Critics of last year’s decision on credit bidding by the Third Circuit Court of Appeals in the Philadelphia Newspapers chapter 11 case welcomed the Seventh Circuit’s recent unanimous opinion in River Road Hotel Partners LLC. The Seventh Circuit expressly adopted the Judge Tom Ambro’s cogent analysis in his Philadelphia Newspapers dissent.  

In River Road, the debtors sought to rely on Philadelphia Newspapers in putting forward a plan of reorganization that proposed an auction of the secured lenders’ collateral, but would have expressly denied the lenders the right to credit bid their debt. The rationale in both cases rested on a formalistic reading of Section 1129(b)(2)(A) of the Bankruptcy Code. That section describes three different means by which a plan of reorganization can be found to be “fair and equitable” and thus capable of being confirmed without the consent of a secured lender class (i.e., “crammed down”):

   (i) lender retention of liens securing the obligations and receipt of the present value of its secured claim,

   (ii) sale of collateral free and clear of liens but subject to credit bidding, or

   (iii) the realization by the creditor of the “indubitable equivalent” of its secured claim.

Notwithstanding the express reference in subsection (ii) of Section 1129(b)(2)(A) to the right to credit bid in connection with a sale “free and clear” of liens, the Third Circuit in Philadelphia Newspapers held that a sale “free and clear” could also take place without allowing the lenders to credit bid under subsection (iii), the “indubitable equivalent” prong.

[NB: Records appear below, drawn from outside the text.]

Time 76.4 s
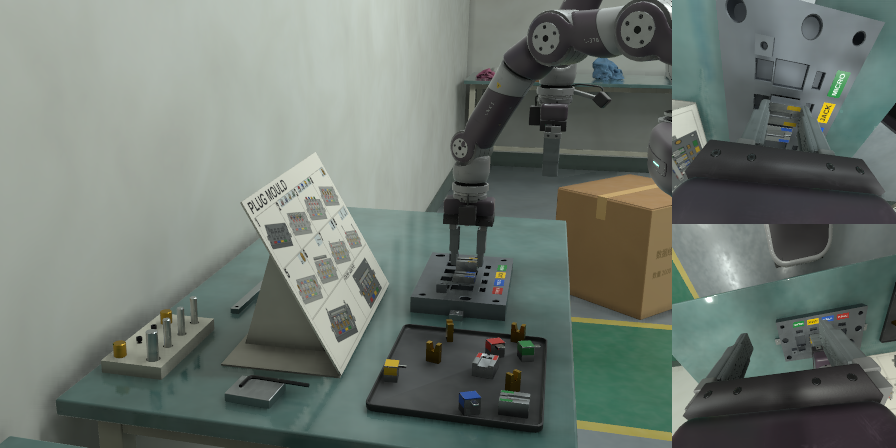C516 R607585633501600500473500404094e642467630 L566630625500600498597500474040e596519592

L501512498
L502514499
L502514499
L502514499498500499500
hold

The River Road debtors asked the bankruptcy court to follow the Third Circuit’s conclusion that the “plain meaning” of the use of the disjunctive “or” in the statute shows that subsection (ii) is not the “exclusive means” by which a secured lender’s collateral may be sold “free and clear” under a plan of reorganization and that, so long as the debtor or other plan proponent could show that the “indubitable equivalent” prong were being satisfied, the opportunity to credit bid need not be provided.

The bankruptcy judge, Judge Bruce Black of the Northern District of Illinois, declined the invitation. Judge Black expressly rejected the reasoning of the Philadelphia Newspapers majority, stating that he found the dissent from Judge Ambro, “well-reasoned [and] more persuasive.” At the River Road debtors’ request, Judge Black certified an appeal directly to the Seventh Circuit. The court affirmed Judge Black’s decision, stating that “like the bankruptcy court, we find the statutory analysis articulated by Judge Ambro in his Philadelphia Newspapers dissent to be compelling.”

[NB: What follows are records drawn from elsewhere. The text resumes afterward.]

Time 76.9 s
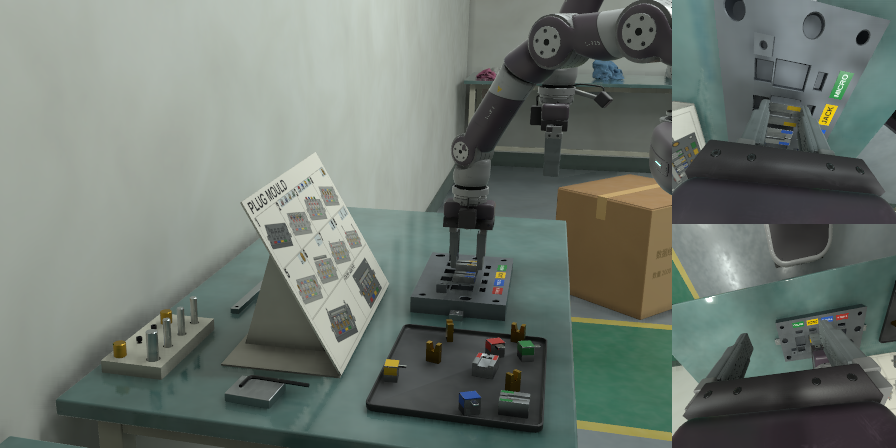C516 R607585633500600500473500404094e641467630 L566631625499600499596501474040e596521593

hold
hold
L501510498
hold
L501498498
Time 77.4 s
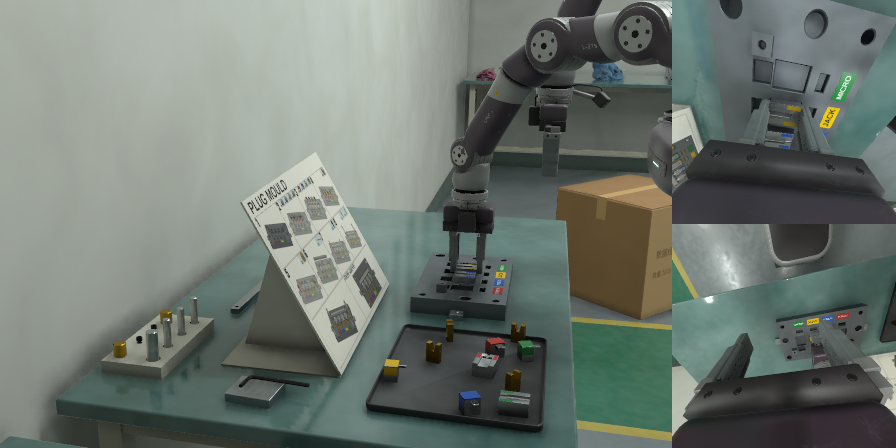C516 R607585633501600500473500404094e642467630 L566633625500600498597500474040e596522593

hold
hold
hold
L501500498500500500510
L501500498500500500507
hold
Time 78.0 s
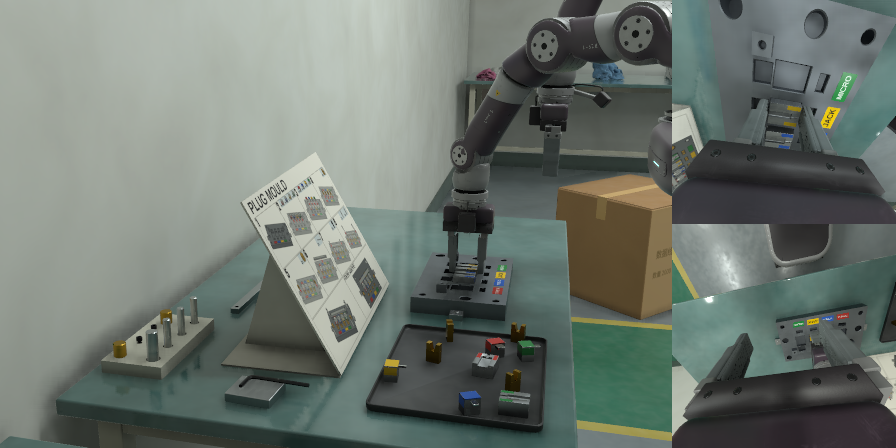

The Seventh Circuit decision first takes aim at the contention that there exists a single “plain meaning” interpretation of Section 1129(b)(2)(A) that directs the result.

Nothing in the text of Section 1129(b)(2)(A) directly indicates whether Subsection (iii) can be used to confirm any type of plan or if it can only be used to confirm plans that propose disposing of assets in ways that can be distinguished from those covered by Subsections (i) and (ii). Hence, there are two plausible interpretations of the statute: one that reads Subsection (iii) as having global applicability and one that reads it as having a more limited scope.

The Seventh Circuit then considered whether Congress, having specified in Section 1129(b)(2)(A)(ii) the means by which a debtor could confirm a plan when proposing to sell a secured lender’s assets free and clear, i.e., by expressly protecting the lender’s right to credit bid, would then negate such protection in the immediately following subsection by permitting the debtor to conduct a “free and clear” sale without allowing for credit bidding. “The infinitely more plausible interpretation,” the court held, would only permit “free and clear” collateral sales as specified in subsection (ii). “Under such a reading, plans could only qualify as ‘fair and equitable’ under Subsection (iii) if they proposed disposing of assets in [a] way that [is] not described in [Subsection (ii)].” 

The Seventh Circuit’s vigorous seconding of Judge Ambro’s approach shows plainly why judges take the time to publish dissenting opinions. Judge Ambro, writing from a practitioner’s pragmatic viewpoint, clearly found it hard to accept the Philadelphia Newspapers majority’s refusal to look beyond what it viewed as the sole plausible reading of Section 1129(b)(2)(A) and consider any sense of Congressional purpose or the underlying principles of the Bankruptcy Code as evidenced by complementary Code sections. As he wrote, “In effect, a single ‘or’ becomes the bell, book and candle that excommunicates Congressional intent from the Bankruptcy Code . . . [and] upset[s] three decades of secured creditors’ expectations[.]” The Seventh Circuit’s decision in River Road vindicates Judge Ambro’s arguments.